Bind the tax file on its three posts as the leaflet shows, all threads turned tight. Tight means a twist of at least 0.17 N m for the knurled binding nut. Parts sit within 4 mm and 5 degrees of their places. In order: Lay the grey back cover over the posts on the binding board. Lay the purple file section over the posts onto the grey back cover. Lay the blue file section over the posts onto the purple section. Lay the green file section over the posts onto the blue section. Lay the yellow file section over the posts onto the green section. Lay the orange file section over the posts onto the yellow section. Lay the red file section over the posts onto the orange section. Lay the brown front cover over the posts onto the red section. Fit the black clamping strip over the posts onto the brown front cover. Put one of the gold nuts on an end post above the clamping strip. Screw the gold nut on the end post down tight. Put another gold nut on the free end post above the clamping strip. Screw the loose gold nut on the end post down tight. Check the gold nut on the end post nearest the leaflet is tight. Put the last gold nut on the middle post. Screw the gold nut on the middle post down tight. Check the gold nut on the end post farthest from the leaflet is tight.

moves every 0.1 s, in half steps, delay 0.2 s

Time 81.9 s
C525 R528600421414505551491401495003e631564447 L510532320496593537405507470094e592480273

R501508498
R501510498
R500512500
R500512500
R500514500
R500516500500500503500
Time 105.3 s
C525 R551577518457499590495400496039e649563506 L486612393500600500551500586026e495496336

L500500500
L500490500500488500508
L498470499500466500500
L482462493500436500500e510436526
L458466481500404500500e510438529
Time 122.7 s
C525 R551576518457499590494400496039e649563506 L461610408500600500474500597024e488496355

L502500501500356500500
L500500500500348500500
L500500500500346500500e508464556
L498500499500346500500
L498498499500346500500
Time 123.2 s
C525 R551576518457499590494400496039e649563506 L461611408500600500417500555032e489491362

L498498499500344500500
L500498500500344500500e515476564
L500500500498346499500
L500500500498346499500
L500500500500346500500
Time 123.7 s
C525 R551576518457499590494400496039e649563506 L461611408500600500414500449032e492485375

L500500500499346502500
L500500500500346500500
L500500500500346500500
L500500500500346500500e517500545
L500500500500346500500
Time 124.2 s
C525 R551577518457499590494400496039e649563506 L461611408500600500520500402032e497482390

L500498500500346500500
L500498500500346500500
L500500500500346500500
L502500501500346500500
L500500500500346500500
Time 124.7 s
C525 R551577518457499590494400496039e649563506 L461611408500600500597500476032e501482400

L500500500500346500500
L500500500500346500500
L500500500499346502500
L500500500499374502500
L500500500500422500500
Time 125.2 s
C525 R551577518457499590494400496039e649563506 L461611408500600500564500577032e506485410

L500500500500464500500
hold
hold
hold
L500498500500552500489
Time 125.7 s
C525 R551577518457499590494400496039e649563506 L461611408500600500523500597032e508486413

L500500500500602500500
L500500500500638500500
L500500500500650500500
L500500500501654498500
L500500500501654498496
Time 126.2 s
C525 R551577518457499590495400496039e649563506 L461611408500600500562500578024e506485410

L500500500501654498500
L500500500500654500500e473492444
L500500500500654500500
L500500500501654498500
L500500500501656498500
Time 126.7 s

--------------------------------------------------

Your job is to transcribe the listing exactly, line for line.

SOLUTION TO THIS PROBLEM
Bind the tax file on its three posts as the leaflet shows, all threads turned tight. Tight means a twist of at least 0.17 N m for the knurled binding nut. Parts sit within 4 mm and 5 degrees of their places. In order: Lay the grey back cover over the posts on the binding board. Lay the purple file section over the posts onto the grey back cover. Lay the blue file section over the posts onto the purple section. Lay the green file section over the posts onto the blue section. Lay the yellow file section over the posts onto the green section. Lay the orange file section over the posts onto the yellow section. Lay the red file section over the posts onto the orange section. Lay the brown front cover over the posts onto the red section. Fit the black clamping strip over the posts onto the brown front cover. Put one of the gold nuts on an end post above the clamping strip. Screw the gold nut on the end post down tight. Put another gold nut on the free end post above the clamping strip. Screw the loose gold nut on the end post down tight. Check the gold nut on the end post nearest the leaflet is tight. Put the last gold nut on the middle post. Screw the gold nut on the middle post down tight. Check the gold nut on the end post farthest from the leaflet is tight.

moves every 0.1 s, in half steps, delay 0.2 s

Time 81.9 s
C525 R528600421414505551491401495003e631564447 L510532320496593537405507470094e592480273

R501508498
R501510498
R500512500
R500512500
R500514500
R500516500500500503500
Time 105.3 s
C525 R551577518457499590495400496039e649563506 L486612393500600500551500586026e495496336

L500500500
L500490500500488500508
L498470499500466500500
L482462493500436500500e510436526
L458466481500404500500e510438529
Time 122.7 s
C525 R551576518457499590494400496039e649563506 L461610408500600500474500597024e488496355

L502500501500356500500
L500500500500348500500
L500500500500346500500e508464556
L498500499500346500500
L498498499500346500500
Time 123.2 s
C525 R551576518457499590494400496039e649563506 L461611408500600500417500555032e489491362

L498498499500344500500
L500498500500344500500e515476564
L500500500498346499500
L500500500498346499500
L500500500500346500500
Time 123.7 s
C525 R551576518457499590494400496039e649563506 L461611408500600500414500449032e492485375

L500500500499346502500
L500500500500346500500
L500500500500346500500
L500500500500346500500e517500545
L500500500500346500500
Time 124.2 s
C525 R551577518457499590494400496039e649563506 L461611408500600500520500402032e497482390

L500498500500346500500
L500498500500346500500
L500500500500346500500
L502500501500346500500
L500500500500346500500
Time 124.7 s
C525 R551577518457499590494400496039e649563506 L461611408500600500597500476032e501482400

L500500500500346500500
L500500500500346500500
L500500500499346502500
L500500500499374502500
L500500500500422500500
Time 125.2 s
C525 R551577518457499590494400496039e649563506 L461611408500600500564500577032e506485410

L500500500500464500500
hold
hold
hold
L500498500500552500489
Time 125.7 s
C525 R551577518457499590494400496039e649563506 L461611408500600500523500597032e508486413

L500500500500602500500
L500500500500638500500
L500500500500650500500
L500500500501654498500
L500500500501654498496
Time 126.2 s
C525 R551577518457499590495400496039e649563506 L461611408500600500562500578024e506485410

L500500500501654498500
L500500500500654500500e473492444
L500500500500654500500
L500500500501654498500
L500500500501656498500
Time 126.7 s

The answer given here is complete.